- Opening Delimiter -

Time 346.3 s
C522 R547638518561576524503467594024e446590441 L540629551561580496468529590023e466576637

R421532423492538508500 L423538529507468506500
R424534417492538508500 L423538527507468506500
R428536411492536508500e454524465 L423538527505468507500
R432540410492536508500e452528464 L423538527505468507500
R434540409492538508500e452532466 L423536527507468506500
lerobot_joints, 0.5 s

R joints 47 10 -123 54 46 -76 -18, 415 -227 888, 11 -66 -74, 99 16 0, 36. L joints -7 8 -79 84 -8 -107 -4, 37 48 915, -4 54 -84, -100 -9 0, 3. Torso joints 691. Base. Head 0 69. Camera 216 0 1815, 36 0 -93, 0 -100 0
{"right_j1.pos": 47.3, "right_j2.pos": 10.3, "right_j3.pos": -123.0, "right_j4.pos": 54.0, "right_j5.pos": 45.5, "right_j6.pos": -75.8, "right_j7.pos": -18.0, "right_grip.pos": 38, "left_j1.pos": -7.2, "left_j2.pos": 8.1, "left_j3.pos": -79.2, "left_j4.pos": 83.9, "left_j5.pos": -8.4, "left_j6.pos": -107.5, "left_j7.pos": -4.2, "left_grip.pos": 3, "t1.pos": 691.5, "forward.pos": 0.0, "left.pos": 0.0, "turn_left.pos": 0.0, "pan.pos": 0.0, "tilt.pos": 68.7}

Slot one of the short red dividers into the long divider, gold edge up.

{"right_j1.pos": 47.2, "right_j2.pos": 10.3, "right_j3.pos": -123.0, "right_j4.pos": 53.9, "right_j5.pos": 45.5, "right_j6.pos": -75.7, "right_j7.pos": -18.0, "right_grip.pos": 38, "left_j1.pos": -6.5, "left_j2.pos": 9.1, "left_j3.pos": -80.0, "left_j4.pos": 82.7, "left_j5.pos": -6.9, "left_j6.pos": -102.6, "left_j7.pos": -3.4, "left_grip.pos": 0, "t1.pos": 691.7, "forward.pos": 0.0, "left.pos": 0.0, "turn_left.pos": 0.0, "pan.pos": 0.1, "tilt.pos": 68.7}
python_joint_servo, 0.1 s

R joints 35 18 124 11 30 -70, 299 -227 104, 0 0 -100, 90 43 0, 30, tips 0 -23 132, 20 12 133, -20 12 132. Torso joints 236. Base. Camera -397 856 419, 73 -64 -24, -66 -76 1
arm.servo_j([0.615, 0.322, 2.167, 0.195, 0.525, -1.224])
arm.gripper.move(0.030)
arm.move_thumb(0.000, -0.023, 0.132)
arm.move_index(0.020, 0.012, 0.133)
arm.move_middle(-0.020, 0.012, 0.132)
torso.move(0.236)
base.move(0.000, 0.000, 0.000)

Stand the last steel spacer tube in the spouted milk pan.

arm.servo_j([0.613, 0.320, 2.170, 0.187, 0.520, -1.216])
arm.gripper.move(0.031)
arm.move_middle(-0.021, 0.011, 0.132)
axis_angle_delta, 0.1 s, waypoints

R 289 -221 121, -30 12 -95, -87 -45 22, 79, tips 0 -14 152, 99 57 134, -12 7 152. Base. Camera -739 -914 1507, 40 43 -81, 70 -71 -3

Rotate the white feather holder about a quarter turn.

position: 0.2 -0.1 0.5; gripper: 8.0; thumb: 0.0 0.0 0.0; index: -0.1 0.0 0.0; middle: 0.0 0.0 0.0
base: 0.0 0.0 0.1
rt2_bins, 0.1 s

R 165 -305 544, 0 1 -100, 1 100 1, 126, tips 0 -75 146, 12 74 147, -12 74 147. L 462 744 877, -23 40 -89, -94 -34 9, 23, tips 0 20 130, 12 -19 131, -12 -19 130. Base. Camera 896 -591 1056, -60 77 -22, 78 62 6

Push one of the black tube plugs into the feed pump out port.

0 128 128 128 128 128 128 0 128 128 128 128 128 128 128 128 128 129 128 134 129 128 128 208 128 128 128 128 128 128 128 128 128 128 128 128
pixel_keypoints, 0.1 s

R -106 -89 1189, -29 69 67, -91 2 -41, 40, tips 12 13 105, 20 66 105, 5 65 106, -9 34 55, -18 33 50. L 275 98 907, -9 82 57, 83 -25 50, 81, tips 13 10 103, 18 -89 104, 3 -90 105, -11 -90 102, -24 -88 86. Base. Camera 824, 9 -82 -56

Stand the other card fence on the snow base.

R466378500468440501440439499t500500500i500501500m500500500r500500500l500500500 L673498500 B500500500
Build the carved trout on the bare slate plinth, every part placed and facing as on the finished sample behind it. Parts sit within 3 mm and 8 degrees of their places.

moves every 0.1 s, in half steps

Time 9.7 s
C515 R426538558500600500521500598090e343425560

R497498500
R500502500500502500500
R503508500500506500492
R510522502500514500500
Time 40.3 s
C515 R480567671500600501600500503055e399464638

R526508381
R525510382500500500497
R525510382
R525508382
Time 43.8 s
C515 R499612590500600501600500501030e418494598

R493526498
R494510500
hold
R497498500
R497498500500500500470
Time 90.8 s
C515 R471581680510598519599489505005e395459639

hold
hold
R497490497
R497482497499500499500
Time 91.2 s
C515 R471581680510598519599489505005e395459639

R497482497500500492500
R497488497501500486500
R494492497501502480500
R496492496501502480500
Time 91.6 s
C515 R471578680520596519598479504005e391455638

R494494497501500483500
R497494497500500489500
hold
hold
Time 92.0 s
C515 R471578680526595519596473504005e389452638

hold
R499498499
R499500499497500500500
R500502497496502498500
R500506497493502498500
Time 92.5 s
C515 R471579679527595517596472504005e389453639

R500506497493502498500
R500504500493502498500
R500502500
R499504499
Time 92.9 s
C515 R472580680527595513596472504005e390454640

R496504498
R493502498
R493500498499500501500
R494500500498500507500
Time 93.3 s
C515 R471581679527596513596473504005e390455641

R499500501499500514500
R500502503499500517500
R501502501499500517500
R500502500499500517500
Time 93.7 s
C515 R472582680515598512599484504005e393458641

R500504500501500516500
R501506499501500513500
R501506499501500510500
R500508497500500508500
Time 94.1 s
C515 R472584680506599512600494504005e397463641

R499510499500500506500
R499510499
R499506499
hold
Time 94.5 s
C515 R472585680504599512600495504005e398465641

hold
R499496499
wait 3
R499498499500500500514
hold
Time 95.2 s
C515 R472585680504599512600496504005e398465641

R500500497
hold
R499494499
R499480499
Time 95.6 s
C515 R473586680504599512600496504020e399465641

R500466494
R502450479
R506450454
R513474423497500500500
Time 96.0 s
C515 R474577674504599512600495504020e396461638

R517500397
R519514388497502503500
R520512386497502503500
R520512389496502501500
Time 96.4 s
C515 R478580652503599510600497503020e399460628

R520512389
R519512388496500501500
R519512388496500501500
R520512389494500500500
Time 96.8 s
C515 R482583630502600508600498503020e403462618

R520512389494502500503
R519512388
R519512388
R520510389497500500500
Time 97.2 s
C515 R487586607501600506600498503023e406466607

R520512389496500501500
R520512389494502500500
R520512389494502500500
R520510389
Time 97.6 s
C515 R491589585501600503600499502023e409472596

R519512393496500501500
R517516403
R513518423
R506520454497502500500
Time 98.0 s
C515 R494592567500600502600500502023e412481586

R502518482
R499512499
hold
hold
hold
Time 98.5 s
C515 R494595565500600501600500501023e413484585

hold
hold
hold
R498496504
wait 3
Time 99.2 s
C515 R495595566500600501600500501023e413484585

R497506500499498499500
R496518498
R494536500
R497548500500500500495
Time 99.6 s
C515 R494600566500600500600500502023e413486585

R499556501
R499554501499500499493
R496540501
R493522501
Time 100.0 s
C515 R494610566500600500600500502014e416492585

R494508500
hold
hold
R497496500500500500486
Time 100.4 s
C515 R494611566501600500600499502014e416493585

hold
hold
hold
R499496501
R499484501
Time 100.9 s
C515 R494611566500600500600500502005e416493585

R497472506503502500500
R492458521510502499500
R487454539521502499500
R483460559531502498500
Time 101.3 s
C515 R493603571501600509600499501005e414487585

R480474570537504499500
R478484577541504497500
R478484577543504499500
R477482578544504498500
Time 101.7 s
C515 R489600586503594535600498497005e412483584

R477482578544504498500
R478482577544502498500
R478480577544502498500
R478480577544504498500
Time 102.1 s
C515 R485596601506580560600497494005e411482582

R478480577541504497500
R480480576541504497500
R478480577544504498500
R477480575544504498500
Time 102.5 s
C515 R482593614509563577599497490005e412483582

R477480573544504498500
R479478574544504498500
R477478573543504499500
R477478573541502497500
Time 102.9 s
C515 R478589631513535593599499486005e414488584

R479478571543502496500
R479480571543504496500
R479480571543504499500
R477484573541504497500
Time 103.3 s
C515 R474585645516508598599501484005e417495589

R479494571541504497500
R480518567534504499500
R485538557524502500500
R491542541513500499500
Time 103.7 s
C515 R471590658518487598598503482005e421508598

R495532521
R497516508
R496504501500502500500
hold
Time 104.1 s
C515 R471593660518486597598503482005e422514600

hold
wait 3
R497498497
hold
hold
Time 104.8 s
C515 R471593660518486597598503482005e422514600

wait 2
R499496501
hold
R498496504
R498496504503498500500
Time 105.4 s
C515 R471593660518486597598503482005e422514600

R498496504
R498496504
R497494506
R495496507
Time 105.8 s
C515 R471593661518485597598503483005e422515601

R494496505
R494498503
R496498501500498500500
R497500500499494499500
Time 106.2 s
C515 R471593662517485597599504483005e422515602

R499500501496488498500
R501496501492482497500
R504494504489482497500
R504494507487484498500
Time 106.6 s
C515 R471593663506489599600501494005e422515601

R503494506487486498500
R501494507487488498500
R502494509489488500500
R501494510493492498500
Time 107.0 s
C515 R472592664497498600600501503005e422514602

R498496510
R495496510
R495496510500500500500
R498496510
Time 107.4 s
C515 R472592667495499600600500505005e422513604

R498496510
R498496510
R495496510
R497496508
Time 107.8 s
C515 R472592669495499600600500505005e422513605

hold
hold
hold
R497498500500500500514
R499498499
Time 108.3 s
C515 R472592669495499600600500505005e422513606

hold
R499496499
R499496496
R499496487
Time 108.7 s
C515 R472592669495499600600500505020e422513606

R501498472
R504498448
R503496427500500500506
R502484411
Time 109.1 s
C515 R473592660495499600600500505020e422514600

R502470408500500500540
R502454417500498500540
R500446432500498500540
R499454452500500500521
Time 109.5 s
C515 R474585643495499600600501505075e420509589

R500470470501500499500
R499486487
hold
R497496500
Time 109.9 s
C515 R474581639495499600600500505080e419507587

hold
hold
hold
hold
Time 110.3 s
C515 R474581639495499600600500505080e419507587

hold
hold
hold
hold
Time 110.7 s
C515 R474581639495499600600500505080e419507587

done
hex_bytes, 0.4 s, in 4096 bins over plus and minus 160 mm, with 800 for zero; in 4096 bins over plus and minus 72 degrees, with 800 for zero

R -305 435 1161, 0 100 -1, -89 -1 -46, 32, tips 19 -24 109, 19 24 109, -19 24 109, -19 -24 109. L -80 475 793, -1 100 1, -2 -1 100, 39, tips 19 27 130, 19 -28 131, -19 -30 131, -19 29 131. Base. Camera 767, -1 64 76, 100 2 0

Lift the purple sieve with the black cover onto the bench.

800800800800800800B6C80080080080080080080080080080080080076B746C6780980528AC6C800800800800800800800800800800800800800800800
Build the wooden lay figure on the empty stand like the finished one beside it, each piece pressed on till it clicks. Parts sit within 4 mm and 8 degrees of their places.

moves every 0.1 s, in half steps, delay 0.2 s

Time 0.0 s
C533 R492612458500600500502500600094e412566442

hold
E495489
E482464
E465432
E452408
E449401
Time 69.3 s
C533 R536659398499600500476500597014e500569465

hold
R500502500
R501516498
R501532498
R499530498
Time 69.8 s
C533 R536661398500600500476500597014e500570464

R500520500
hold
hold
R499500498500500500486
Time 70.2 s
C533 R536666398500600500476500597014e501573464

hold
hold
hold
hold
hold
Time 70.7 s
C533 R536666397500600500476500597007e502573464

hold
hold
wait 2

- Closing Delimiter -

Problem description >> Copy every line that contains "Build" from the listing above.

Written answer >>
Build the carved trout on the bare slate plinth, every part placed and facing as on the finished sample behind it. Parts sit within 3 mm and 8 degrees of their places.
Build the wooden lay figure on the empty stand like the finished one beside it, each piece pressed on till it clicks. Parts sit within 4 mm and 8 degrees of their places.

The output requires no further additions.